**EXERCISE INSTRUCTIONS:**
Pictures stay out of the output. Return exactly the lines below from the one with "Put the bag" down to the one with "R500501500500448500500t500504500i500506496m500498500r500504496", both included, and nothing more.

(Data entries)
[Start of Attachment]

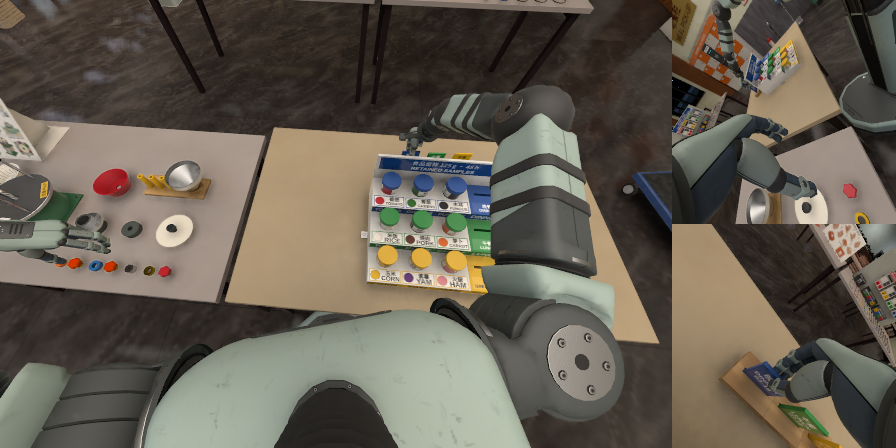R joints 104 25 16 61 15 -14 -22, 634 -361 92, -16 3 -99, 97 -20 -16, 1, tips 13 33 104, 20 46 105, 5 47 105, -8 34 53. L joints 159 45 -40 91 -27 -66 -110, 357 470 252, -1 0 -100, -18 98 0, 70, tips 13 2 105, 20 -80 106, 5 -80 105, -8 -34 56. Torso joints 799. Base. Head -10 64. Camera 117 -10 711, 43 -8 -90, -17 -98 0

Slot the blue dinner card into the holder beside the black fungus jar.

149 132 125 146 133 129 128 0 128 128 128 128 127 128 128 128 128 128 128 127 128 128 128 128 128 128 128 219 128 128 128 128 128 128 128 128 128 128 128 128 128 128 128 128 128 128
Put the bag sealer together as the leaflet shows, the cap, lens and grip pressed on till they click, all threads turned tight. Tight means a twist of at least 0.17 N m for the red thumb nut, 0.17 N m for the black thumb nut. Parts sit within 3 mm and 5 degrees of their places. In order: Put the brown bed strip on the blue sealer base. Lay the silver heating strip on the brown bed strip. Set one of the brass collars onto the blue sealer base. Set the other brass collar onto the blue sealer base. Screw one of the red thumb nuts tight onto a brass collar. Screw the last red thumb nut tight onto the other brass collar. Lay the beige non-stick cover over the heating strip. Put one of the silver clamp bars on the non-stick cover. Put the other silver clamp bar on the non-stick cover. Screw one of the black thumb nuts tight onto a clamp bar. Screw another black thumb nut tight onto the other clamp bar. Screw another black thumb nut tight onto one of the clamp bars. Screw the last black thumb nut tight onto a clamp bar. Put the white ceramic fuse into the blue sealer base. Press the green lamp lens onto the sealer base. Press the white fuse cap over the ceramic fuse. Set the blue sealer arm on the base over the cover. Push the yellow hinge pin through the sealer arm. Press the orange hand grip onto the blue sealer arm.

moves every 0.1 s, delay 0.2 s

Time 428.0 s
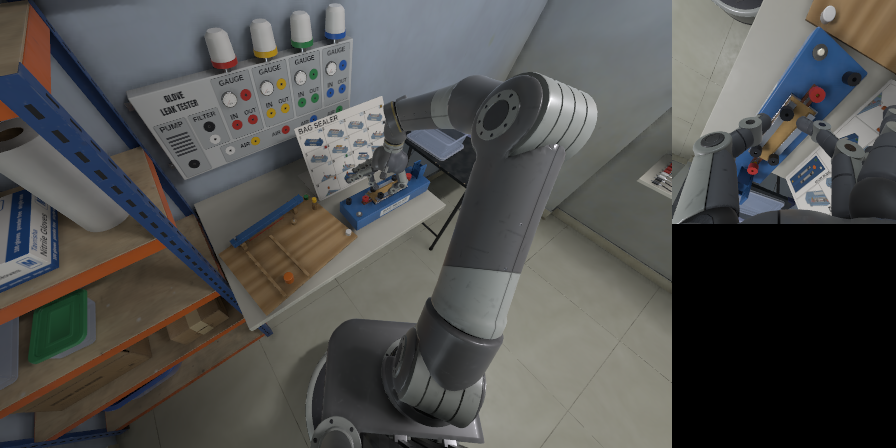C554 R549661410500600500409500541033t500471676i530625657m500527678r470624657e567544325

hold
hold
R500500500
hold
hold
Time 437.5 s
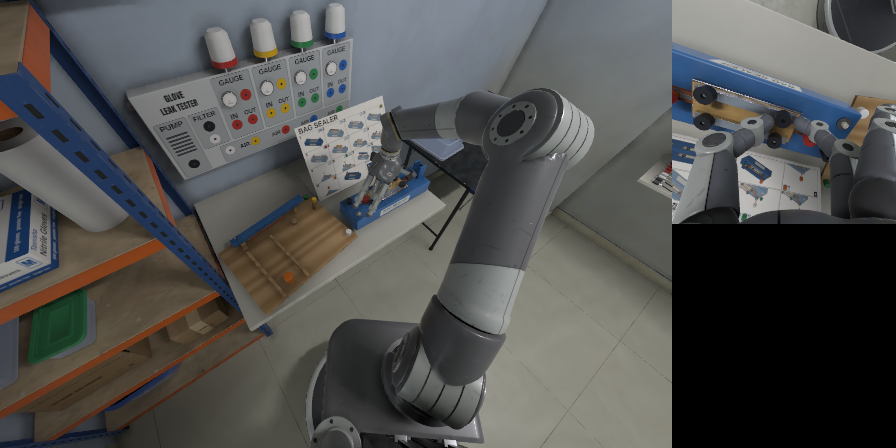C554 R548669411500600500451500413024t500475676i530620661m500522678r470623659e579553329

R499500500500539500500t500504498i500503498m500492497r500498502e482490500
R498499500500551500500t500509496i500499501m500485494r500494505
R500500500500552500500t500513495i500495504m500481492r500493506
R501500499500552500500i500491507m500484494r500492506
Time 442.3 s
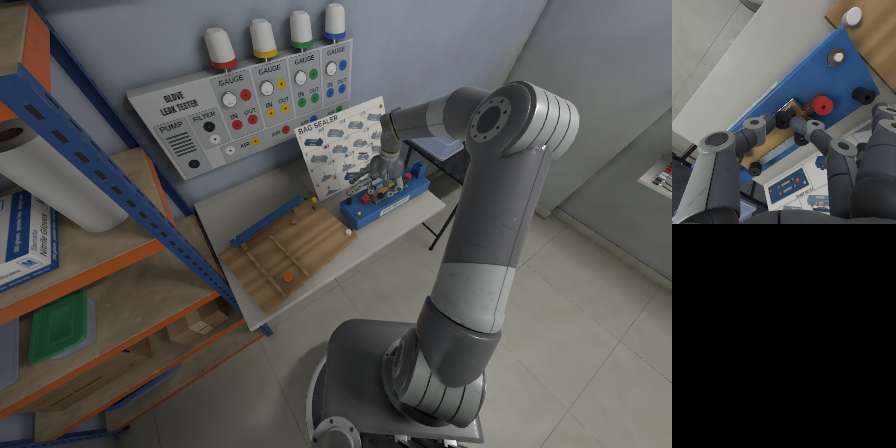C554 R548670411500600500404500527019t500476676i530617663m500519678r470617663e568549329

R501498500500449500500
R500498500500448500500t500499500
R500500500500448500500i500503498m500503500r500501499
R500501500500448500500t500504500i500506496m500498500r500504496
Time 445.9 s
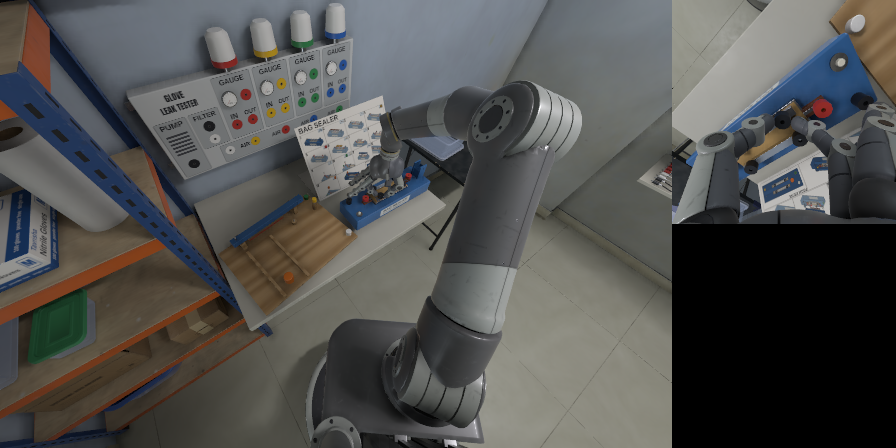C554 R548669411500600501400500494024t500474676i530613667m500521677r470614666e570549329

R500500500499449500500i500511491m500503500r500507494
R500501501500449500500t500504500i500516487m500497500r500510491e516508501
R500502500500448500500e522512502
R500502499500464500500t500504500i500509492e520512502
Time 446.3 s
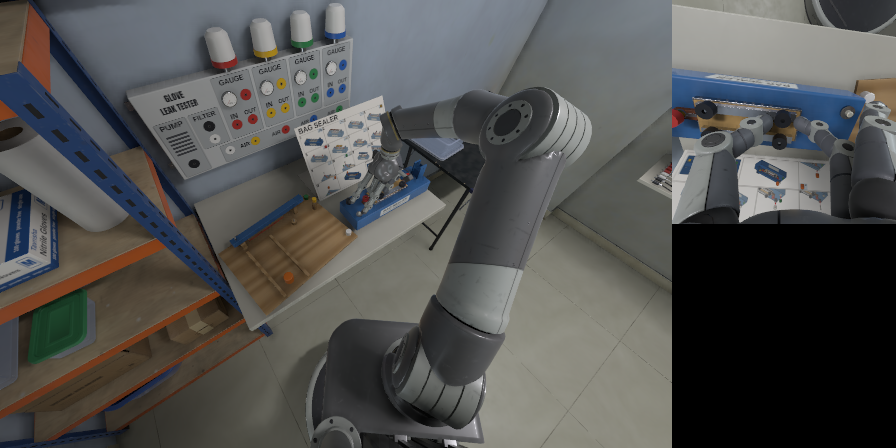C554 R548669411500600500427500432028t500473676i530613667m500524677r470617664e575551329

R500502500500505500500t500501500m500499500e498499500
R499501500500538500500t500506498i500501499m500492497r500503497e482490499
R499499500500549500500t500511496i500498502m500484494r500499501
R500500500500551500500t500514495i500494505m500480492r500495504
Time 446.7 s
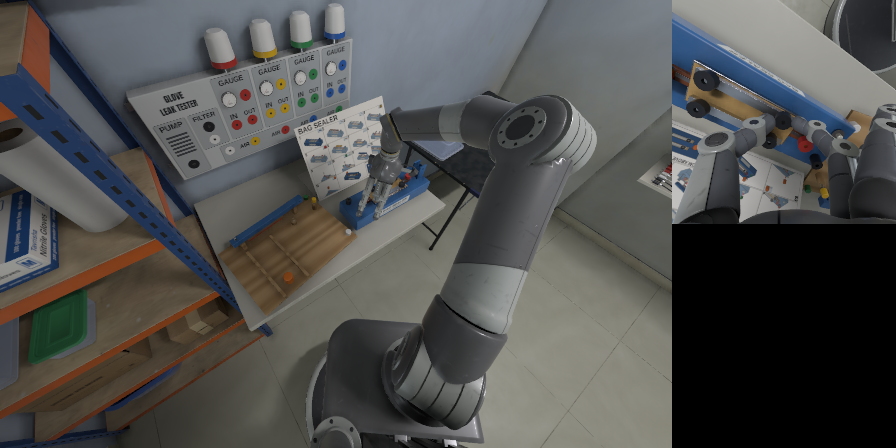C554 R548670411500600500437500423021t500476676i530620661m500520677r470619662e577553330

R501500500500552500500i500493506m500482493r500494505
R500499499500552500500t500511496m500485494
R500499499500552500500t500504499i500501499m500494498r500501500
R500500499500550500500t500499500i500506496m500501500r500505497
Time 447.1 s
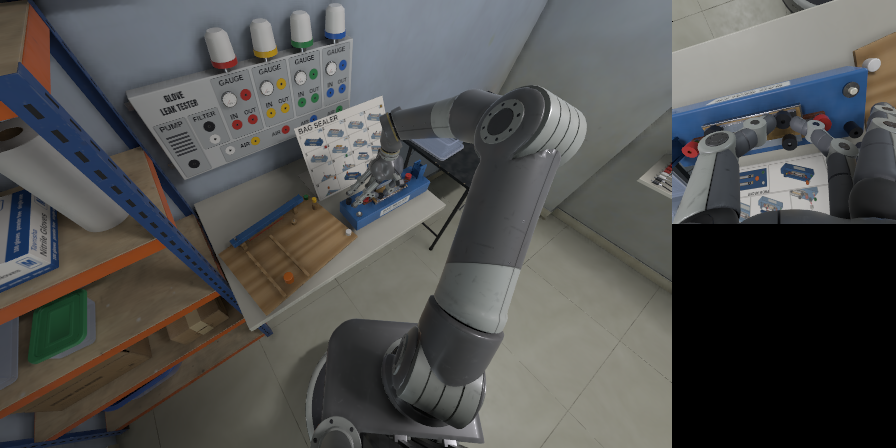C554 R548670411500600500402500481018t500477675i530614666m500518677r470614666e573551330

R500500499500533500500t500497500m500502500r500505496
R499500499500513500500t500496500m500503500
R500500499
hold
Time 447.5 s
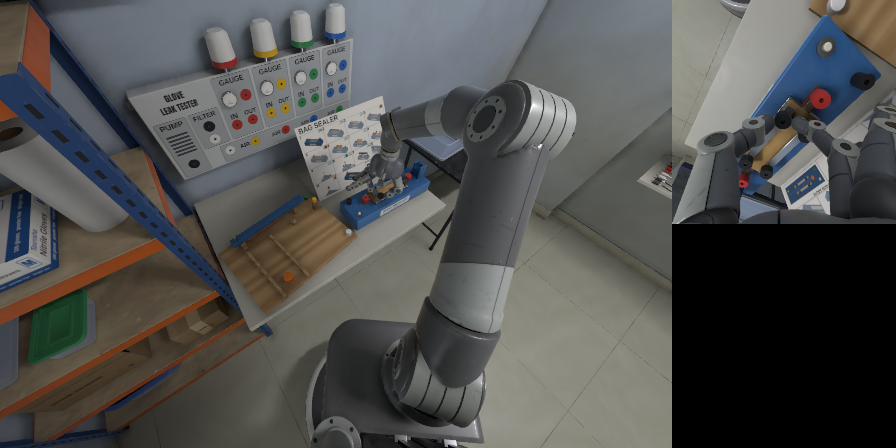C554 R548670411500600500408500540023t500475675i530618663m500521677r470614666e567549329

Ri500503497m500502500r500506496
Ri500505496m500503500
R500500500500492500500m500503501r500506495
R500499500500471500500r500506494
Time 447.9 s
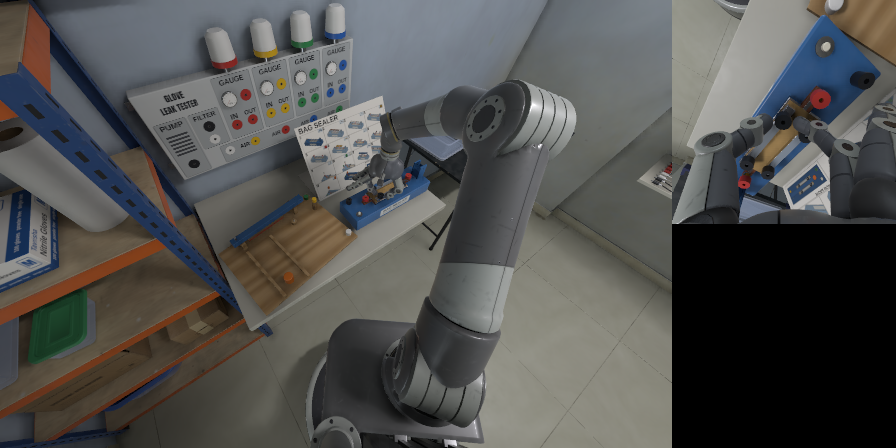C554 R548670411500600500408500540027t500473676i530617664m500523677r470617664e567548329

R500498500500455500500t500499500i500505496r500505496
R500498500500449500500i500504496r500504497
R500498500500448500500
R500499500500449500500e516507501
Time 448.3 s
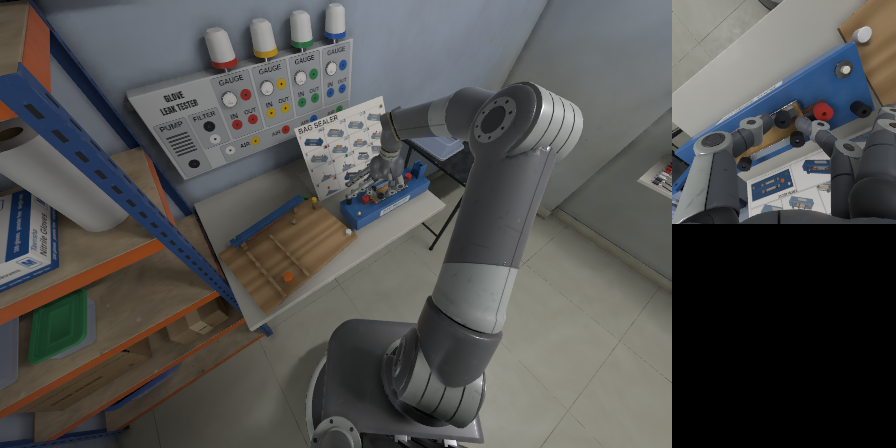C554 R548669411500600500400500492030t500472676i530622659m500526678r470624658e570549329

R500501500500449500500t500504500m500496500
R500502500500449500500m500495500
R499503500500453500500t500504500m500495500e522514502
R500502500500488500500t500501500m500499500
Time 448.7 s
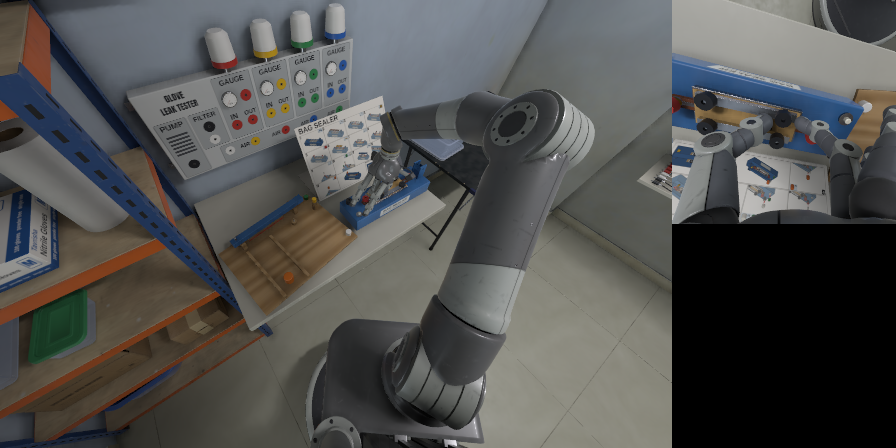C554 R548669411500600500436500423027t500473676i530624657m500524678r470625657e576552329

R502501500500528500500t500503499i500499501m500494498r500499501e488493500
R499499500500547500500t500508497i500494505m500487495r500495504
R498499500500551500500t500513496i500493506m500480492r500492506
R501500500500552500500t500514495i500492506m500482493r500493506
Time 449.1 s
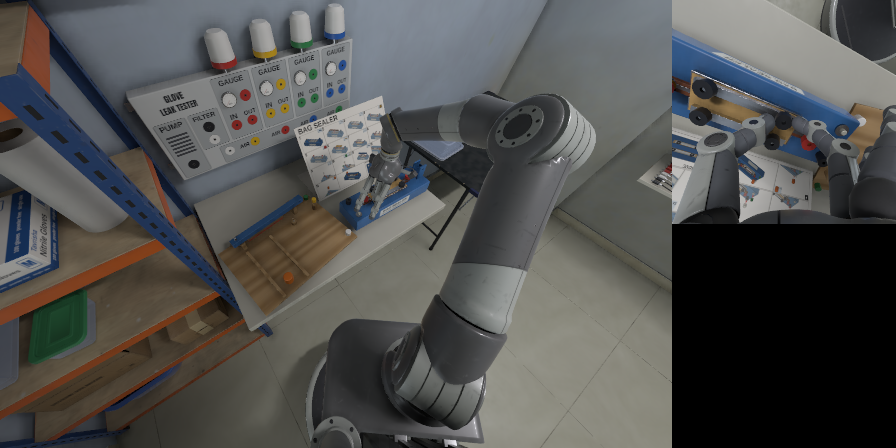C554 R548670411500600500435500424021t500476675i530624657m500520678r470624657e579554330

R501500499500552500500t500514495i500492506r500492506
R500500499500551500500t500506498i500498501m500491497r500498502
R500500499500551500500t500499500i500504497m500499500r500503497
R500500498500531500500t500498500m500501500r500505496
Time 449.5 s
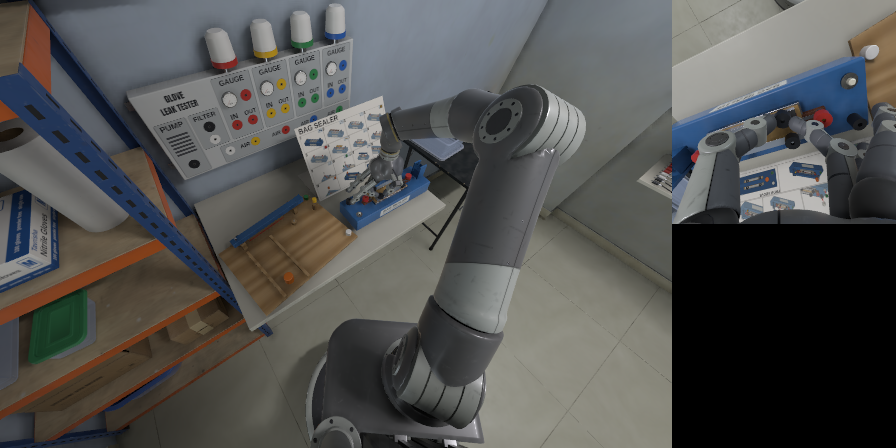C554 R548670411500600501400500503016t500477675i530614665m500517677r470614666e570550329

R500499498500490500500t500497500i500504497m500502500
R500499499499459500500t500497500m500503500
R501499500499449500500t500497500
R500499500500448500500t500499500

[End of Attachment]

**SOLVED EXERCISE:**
Put the bag sealer together as the leaflet shows, the cap, lens and grip pressed on till they click, all threads turned tight. Tight means a twist of at least 0.17 N m for the red thumb nut, 0.17 N m for the black thumb nut. Parts sit within 3 mm and 5 degrees of their places. In order: Put the brown bed strip on the blue sealer base. Lay the silver heating strip on the brown bed strip. Set one of the brass collars onto the blue sealer base. Set the other brass collar onto the blue sealer base. Screw one of the red thumb nuts tight onto a brass collar. Screw the last red thumb nut tight onto the other brass collar. Lay the beige non-stick cover over the heating strip. Put one of the silver clamp bars on the non-stick cover. Put the other silver clamp bar on the non-stick cover. Screw one of the black thumb nuts tight onto a clamp bar. Screw another black thumb nut tight onto the other clamp bar. Screw another black thumb nut tight onto one of the clamp bars. Screw the last black thumb nut tight onto a clamp bar. Put the white ceramic fuse into the blue sealer base. Press the green lamp lens onto the sealer base. Press the white fuse cap over the ceramic fuse. Set the blue sealer arm on the base over the cover. Push the yellow hinge pin through the sealer arm. Press the orange hand grip onto the blue sealer arm.

moves every 0.1 s, delay 0.2 s

Time 428.0 s
C554 R549661410500600500409500541033t500471676i530625657m500527678r470624657e567544325

hold
hold
R500500500
hold
hold
Time 437.5 s
C554 R548669411500600500451500413024t500475676i530620661m500522678r470623659e579553329

R499500500500539500500t500504498i500503498m500492497r500498502e482490500
R498499500500551500500t500509496i500499501m500485494r500494505
R500500500500552500500t500513495i500495504m500481492r500493506
R501500499500552500500i500491507m500484494r500492506
Time 442.3 s
C554 R548670411500600500404500527019t500476676i530617663m500519678r470617663e568549329

R501498500500449500500
R500498500500448500500t500499500
R500500500500448500500i500503498m500503500r500501499
R500501500500448500500t500504500i500506496m500498500r500504496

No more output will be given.